A primeira cerveja é uma austríaca, presente do parceiro Leonardo Dias, e veio de Viena. É uma Zwickelbier, estilo alemão que caracteriza uma cerveja não filtrada da região da Franconia, no norte da Baviera, que remete ao estilo Keller, mas com menos carbonatação e lupulagem. Essa Schwechater Zwickl é uma releitura vienense do estilo bávaro, e na taça exibe um líquido de coloração amarelo palha, com turbidez típica das cervejas não filtradas. O creme é branco de boa formação e média alta permanência. No nariz, notas cítricas (limão siciliano) dançam ao lado da cevada (remetendo a feno, capim e pão) com sugestão de condimentação (semente de cravo) e picância de acidez. Na boca, amargor cítrico e acidez surpreendem positivamente o bebedor num conjunto que ainda valoriza as notas derivadas da cevada com leve sugestão herbal (ervas) e floral. No final, cevada, cítrico e amargor comportado. No retrogosto, uma rede em uma tarde na fazenda. Simples e eficiente.
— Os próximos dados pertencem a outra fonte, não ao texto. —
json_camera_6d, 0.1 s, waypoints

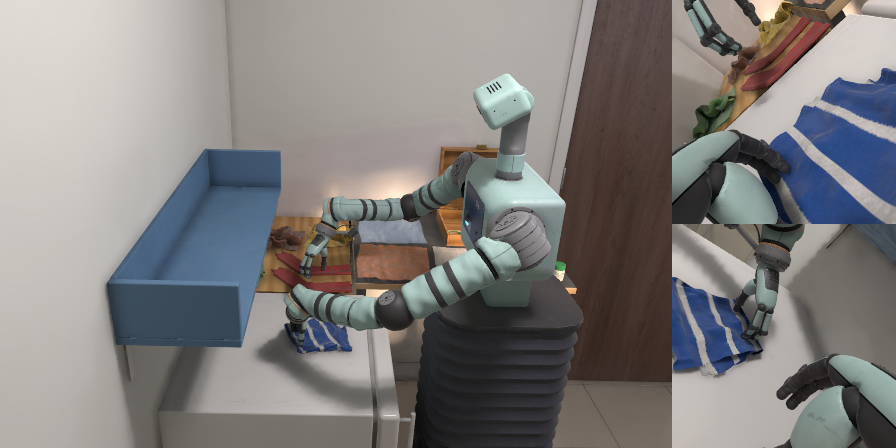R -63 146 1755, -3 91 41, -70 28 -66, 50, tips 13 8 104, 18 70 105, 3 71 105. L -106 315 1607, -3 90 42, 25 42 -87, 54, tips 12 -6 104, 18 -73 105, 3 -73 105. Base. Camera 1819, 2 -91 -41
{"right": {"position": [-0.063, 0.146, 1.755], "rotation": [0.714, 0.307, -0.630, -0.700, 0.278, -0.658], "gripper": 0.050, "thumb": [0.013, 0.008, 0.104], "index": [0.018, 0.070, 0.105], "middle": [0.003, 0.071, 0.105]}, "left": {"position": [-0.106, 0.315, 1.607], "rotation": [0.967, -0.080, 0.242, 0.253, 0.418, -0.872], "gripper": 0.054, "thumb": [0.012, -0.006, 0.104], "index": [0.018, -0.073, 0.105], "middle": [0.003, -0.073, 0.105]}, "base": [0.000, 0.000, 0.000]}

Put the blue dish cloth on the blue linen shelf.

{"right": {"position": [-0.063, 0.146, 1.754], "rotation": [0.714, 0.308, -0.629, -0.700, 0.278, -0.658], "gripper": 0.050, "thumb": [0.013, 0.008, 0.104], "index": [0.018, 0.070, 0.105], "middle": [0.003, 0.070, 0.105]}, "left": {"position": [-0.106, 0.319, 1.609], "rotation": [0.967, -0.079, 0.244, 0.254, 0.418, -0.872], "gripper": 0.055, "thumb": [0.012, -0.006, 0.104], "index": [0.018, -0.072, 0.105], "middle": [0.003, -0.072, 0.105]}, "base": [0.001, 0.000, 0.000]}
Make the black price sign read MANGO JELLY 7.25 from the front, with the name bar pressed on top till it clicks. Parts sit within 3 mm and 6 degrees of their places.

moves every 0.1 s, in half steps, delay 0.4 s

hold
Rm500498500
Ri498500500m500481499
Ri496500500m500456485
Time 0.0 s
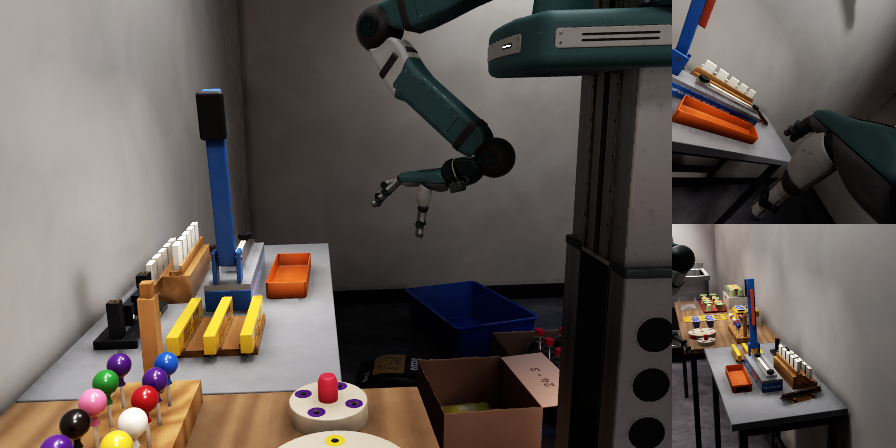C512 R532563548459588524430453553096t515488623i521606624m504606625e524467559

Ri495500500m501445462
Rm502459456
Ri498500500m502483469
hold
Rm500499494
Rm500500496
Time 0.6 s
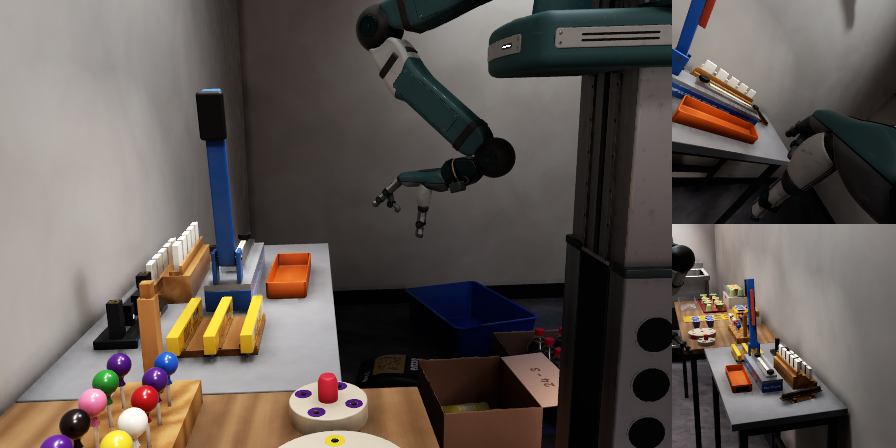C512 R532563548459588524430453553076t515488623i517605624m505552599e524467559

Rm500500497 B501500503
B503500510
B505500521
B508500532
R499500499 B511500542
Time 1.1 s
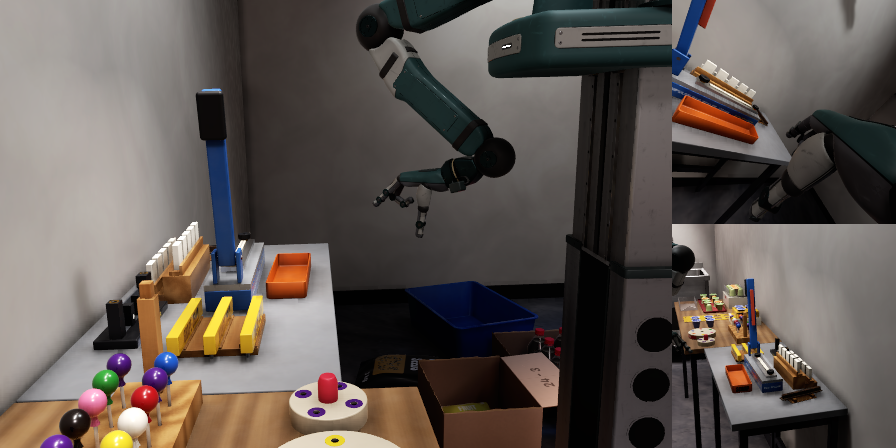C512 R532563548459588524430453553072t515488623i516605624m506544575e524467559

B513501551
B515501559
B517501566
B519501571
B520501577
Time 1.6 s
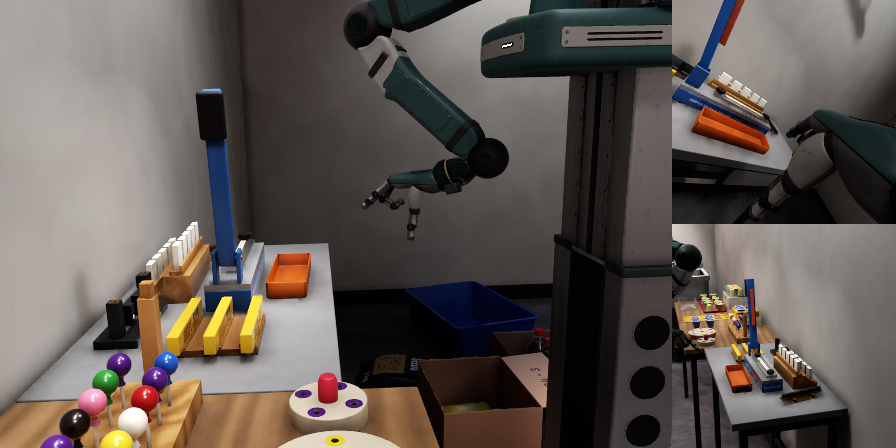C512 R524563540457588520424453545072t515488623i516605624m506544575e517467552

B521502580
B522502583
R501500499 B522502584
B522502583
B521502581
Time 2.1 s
A segunda cerveja é belo-horizontina, presente da querida Jennifer Souza. Já tinham me falado da Divina (um abraço, Rodrigo Brasil), e a memória resgata uma citação no encarte do álbum “Nacional”, do Transmissor (banda da qual Jennifer é integrante), lançado em 2012: “Transmissor bebe cervejas Cruz Alta e Divina”. Anotei. O mestre cervejeiro Leandro Maciel não integra a banda, mas é amigo da turma e produz cervejas em casa desde 2008: “Faço a Divina há seis anos”, conta em bate papo por e-mail. “O nome não é nenhuma prepotência e sim uma homenagem à avó da minha esposa, que se chamava Divina”, explica. Quando completou 30 anos, Leandro ganhou de presente da sogra um kit para fabricação de cerveja artesanal e a esposa complementou o presente com um curso. “Comecei fazendo cervejas Extra Special Bitter, pois sou fanático pelo sabor do lúpulo, mas logo fiquei encantando pelos complexos sabores das cervejas Belgas”, conta.
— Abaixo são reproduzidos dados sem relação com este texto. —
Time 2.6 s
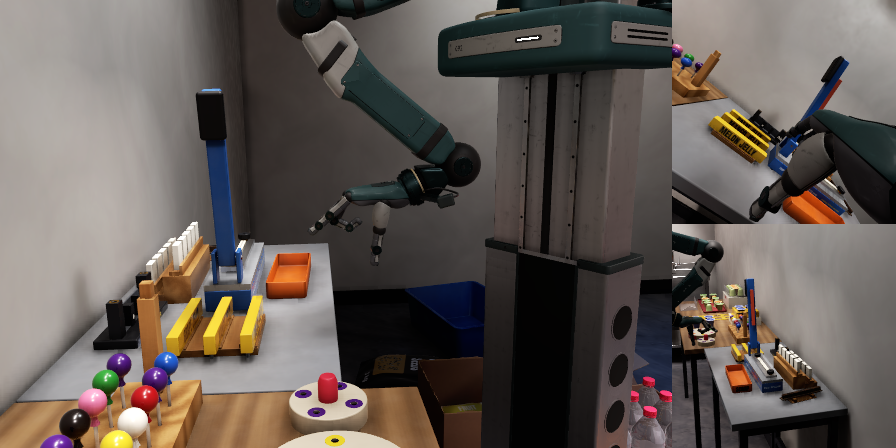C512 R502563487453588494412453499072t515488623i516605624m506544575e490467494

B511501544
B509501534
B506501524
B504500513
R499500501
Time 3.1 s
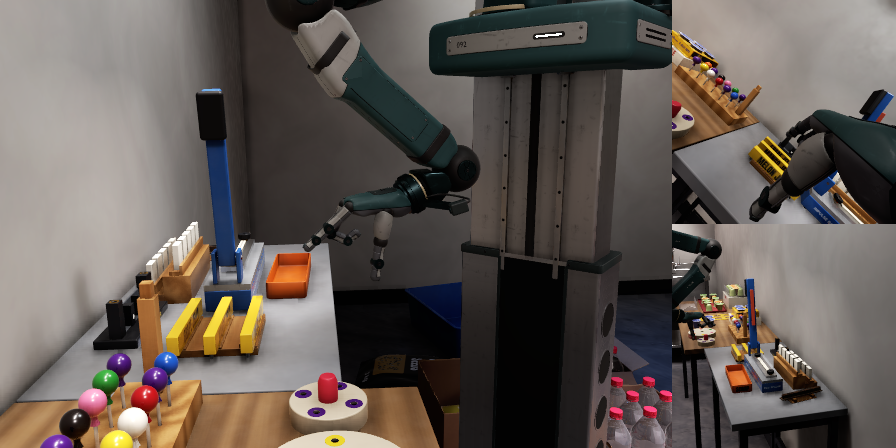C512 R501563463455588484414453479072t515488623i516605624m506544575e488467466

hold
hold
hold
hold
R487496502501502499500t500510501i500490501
A Divina que veio na mala da Jennifer é uma Belgian Strong Ale, e não deu nem tempo de ser rotulada (a arte do rótulo é essa acima). A receita une os maltes Munich, Vienna, Pilsen, Trigo e Torrado com os lúpulos Target, Hallertauer Mittelfrueh e Fuggles enquanto Leandro testa a levedura em diferentes baldes (o primeiro com a belga T-58 e o segundo com o inglês S-04). De coloração marrom escura com creme bege de ótima formação e permanência, a Divina Belgian (Dark) Strong Ale exibe um aroma caprichado valorizando as notas derivadas do malte torrado (chocolate e baunilha à frente, café na retaguarda, resultando em cappuccino) e trazendo consigo sugestão de madeira e frutas escuras (ameixa). Na boca, o malte tostado brilha em notas que inicialmente remetem a café (e auxiliam a lupulagem na função de amargor) e depois, mais macias, sugerem baunilha, caramelo, chocolate e frutas escuras. O final é deliciosamente maltado (puro cappucino) e o retrogosto reforça a sugestão. Muito boa!
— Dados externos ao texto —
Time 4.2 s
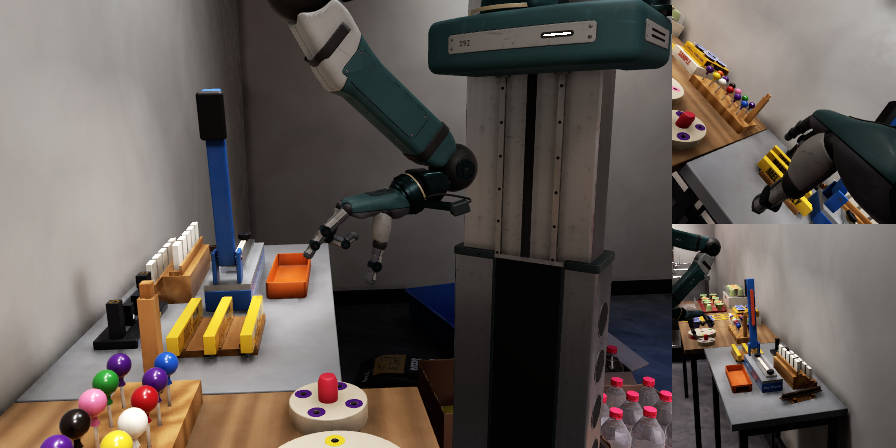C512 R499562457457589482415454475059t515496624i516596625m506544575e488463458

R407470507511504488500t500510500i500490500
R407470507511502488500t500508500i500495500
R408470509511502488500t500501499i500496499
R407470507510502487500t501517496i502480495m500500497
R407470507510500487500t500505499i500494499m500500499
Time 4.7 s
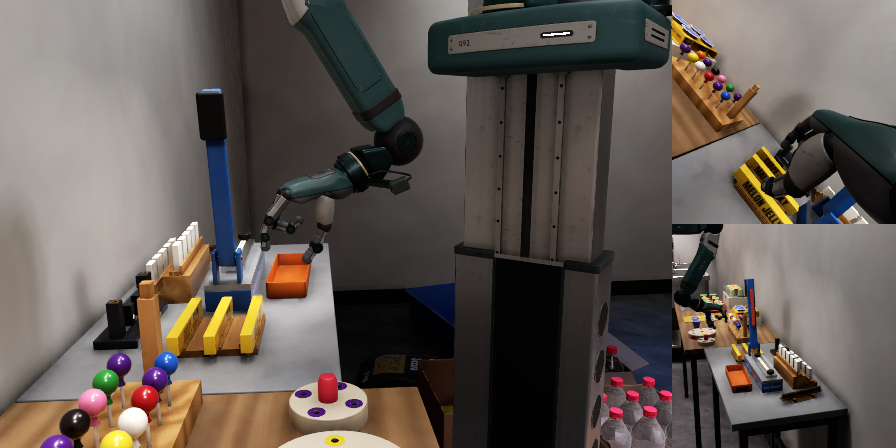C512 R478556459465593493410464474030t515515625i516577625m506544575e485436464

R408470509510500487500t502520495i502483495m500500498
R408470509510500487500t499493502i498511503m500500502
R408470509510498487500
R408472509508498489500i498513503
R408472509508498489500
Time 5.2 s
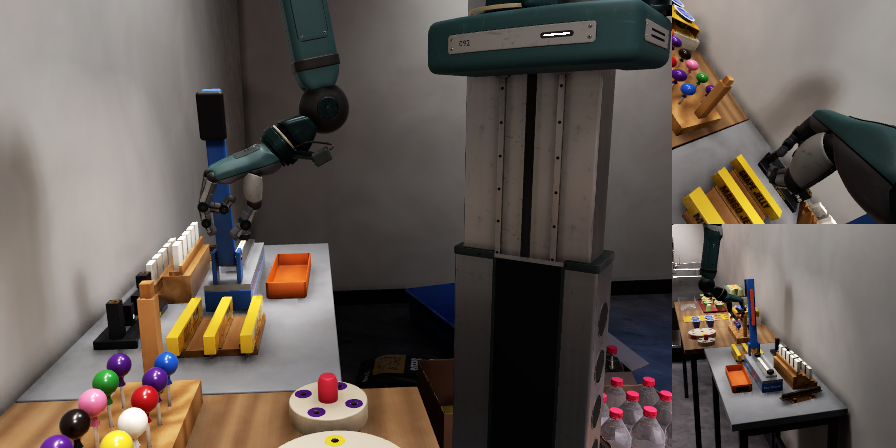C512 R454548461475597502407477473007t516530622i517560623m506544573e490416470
A terceira cerveja é norte-americana, presente do amigo Rodrigo Salem. No ranking do Ratebeer (que a Westvleteren lidera), a Pliny the Elder, uma Double IPA, aparece na 16ª posição entre as melhores do mundo (a versão “fresca”, Pliny the Younger, uma Triple IPA, é a 5ª colocada, mas bebe-la não é das coisas mais fáceis do mundo – Salem conta neste texto que escreveu para a Serafina) e é fabricada pela Russian River, cervejaria de Santa Rosa, cidade a sete horas de Los Angeles, com 40% mais malte e duas vezes mais lúpulos (Amarillo, Centennial, CTZ e Simcoe) que a versão IPA tradicional da casa. O resultado é uma cerveja de coloração alaranjada como creme de ótima formação e permanência. No nariz, o aroma é complexo e sensacional exibindo um embate provocante entre cítrico (tangerina, limão siciliano e manga) e herbal (pinho), com ambos vencendo: dependendo do momento – e do aquecimento da cerveja na taça – um dos tons prevalece, alternando-se na sequencia.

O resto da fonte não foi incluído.